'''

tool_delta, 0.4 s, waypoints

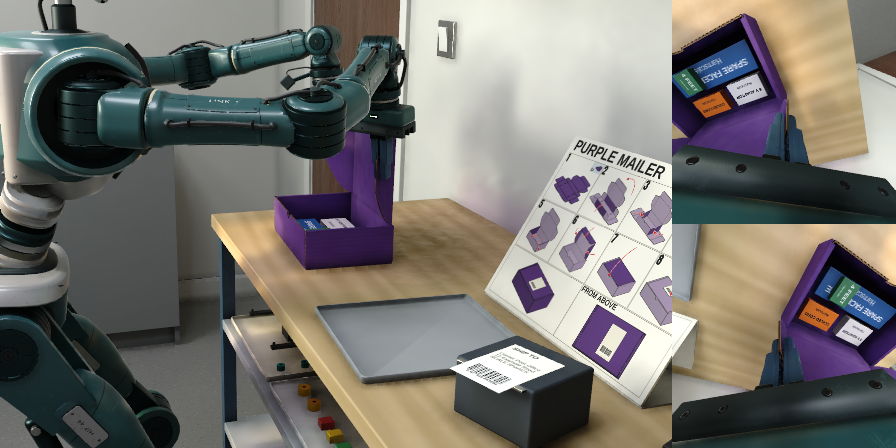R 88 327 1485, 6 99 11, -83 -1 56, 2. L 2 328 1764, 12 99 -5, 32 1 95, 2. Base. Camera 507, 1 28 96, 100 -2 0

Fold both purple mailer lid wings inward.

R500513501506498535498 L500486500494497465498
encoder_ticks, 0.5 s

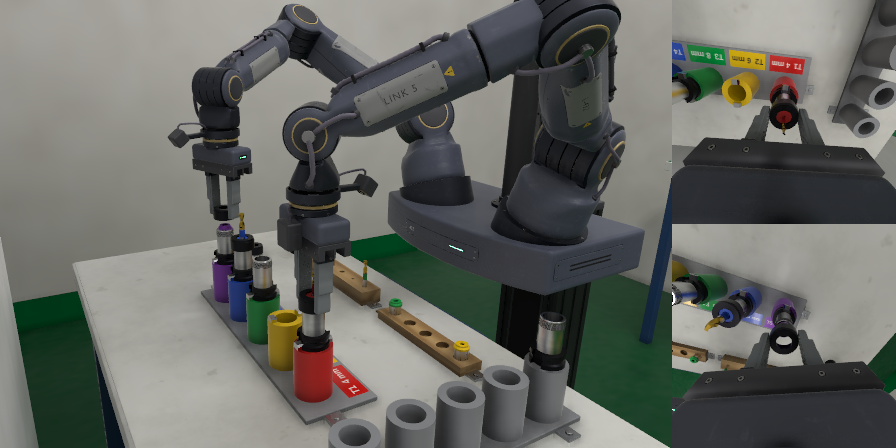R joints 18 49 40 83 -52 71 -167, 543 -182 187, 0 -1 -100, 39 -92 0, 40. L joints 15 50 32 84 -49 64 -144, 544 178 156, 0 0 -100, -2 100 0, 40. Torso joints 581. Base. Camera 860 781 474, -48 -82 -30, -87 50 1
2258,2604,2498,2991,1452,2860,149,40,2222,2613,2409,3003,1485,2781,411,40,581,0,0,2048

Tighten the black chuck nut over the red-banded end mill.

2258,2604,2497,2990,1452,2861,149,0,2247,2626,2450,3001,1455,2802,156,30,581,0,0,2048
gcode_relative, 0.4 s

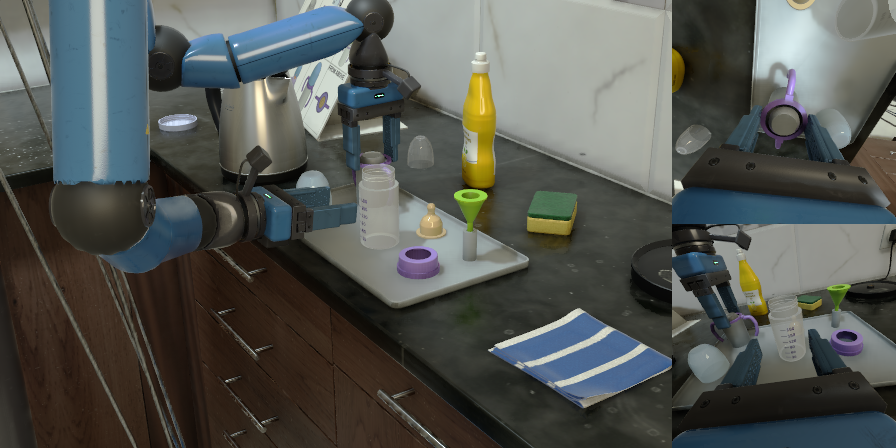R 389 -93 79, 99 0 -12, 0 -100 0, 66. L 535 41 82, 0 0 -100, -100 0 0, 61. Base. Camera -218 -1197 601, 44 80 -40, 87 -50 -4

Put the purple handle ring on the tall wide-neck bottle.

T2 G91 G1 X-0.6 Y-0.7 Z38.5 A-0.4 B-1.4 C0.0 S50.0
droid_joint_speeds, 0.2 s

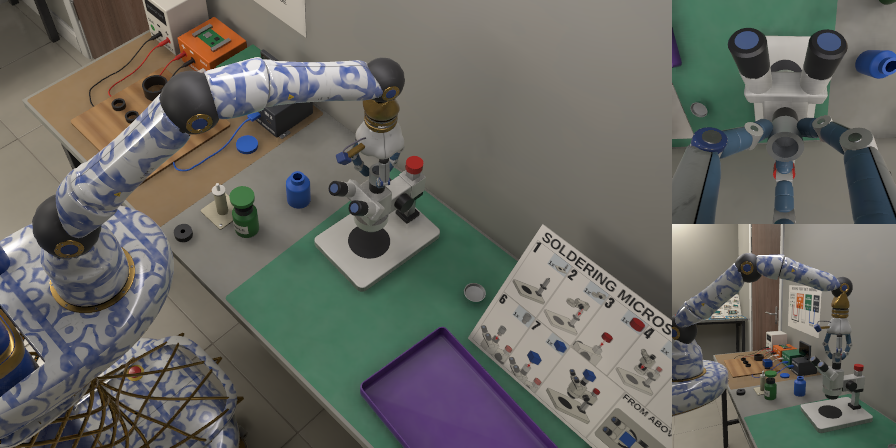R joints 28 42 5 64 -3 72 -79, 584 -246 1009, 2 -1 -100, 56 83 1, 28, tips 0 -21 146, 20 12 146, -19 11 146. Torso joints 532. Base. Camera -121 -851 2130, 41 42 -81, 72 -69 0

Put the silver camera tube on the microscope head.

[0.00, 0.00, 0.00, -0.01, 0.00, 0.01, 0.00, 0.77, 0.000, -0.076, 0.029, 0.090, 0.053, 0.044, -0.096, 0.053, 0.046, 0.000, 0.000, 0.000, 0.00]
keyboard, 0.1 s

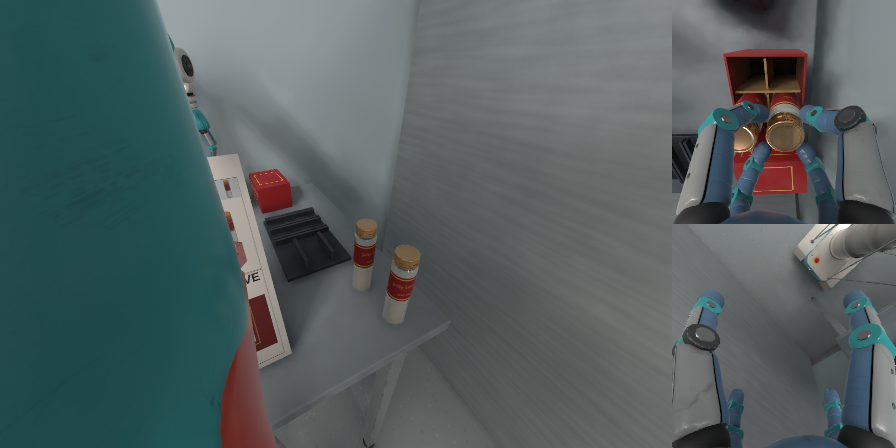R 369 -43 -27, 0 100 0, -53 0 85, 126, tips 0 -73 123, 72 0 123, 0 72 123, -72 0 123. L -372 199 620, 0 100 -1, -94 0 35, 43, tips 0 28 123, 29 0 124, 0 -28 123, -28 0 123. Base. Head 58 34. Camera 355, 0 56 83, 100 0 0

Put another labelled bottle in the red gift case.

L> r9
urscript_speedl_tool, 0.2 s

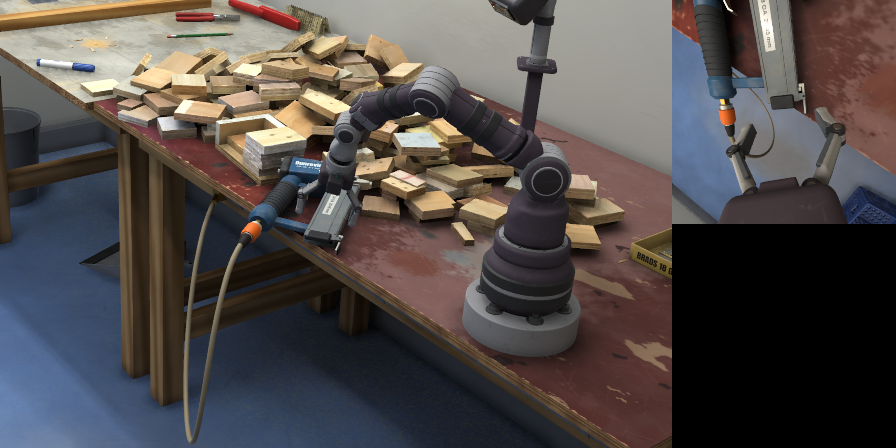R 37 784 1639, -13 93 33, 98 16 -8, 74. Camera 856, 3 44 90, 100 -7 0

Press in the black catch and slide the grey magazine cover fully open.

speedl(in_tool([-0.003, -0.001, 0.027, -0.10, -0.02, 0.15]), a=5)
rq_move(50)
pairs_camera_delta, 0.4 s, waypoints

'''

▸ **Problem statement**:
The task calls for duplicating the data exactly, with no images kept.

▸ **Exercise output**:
tool_delta, 0.4 s, waypoints

R 88 327 1485, 6 99 11, -83 -1 56, 2. L 2 328 1764, 12 99 -5, 32 1 95, 2. Base. Camera 507, 1 28 96, 100 -2 0

Fold both purple mailer lid wings inward.

R500513501506498535498 L500486500494497465498
encoder_ticks, 0.5 s

R joints 18 49 40 83 -52 71 -167, 543 -182 187, 0 -1 -100, 39 -92 0, 40. L joints 15 50 32 84 -49 64 -144, 544 178 156, 0 0 -100, -2 100 0, 40. Torso joints 581. Base. Camera 860 781 474, -48 -82 -30, -87 50 1
2258,2604,2498,2991,1452,2860,149,40,2222,2613,2409,3003,1485,2781,411,40,581,0,0,2048

Tighten the black chuck nut over the red-banded end mill.

2258,2604,2497,2990,1452,2861,149,0,2247,2626,2450,3001,1455,2802,156,30,581,0,0,2048
gcode_relative, 0.4 s

R 389 -93 79, 99 0 -12, 0 -100 0, 66. L 535 41 82, 0 0 -100, -100 0 0, 61. Base. Camera -218 -1197 601, 44 80 -40, 87 -50 -4

Put the purple handle ring on the tall wide-neck bottle.

T2 G91 G1 X-0.6 Y-0.7 Z38.5 A-0.4 B-1.4 C0.0 S50.0
droid_joint_speeds, 0.2 s

R joints 28 42 5 64 -3 72 -79, 584 -246 1009, 2 -1 -100, 56 83 1, 28, tips 0 -21 146, 20 12 146, -19 11 146. Torso joints 532. Base. Camera -121 -851 2130, 41 42 -81, 72 -69 0

Put the silver camera tube on the microscope head.

[0.00, 0.00, 0.00, -0.01, 0.00, 0.01, 0.00, 0.77, 0.000, -0.076, 0.029, 0.090, 0.053, 0.044, -0.096, 0.053, 0.046, 0.000, 0.000, 0.000, 0.00]
keyboard, 0.1 s

R 369 -43 -27, 0 100 0, -53 0 85, 126, tips 0 -73 123, 72 0 123, 0 72 123, -72 0 123. L -372 199 620, 0 100 -1, -94 0 35, 43, tips 0 28 123, 29 0 124, 0 -28 123, -28 0 123. Base. Head 58 34. Camera 355, 0 56 83, 100 0 0

Put another labelled bottle in the red gift case.

L> r9
urscript_speedl_tool, 0.2 s

R 37 784 1639, -13 93 33, 98 16 -8, 74. Camera 856, 3 44 90, 100 -7 0

Press in the black catch and slide the grey magazine cover fully open.

speedl(in_tool([-0.003, -0.001, 0.027, -0.10, -0.02, 0.15]), a=5)
rq_move(50)
pairs_camera_delta, 0.4 s, waypoints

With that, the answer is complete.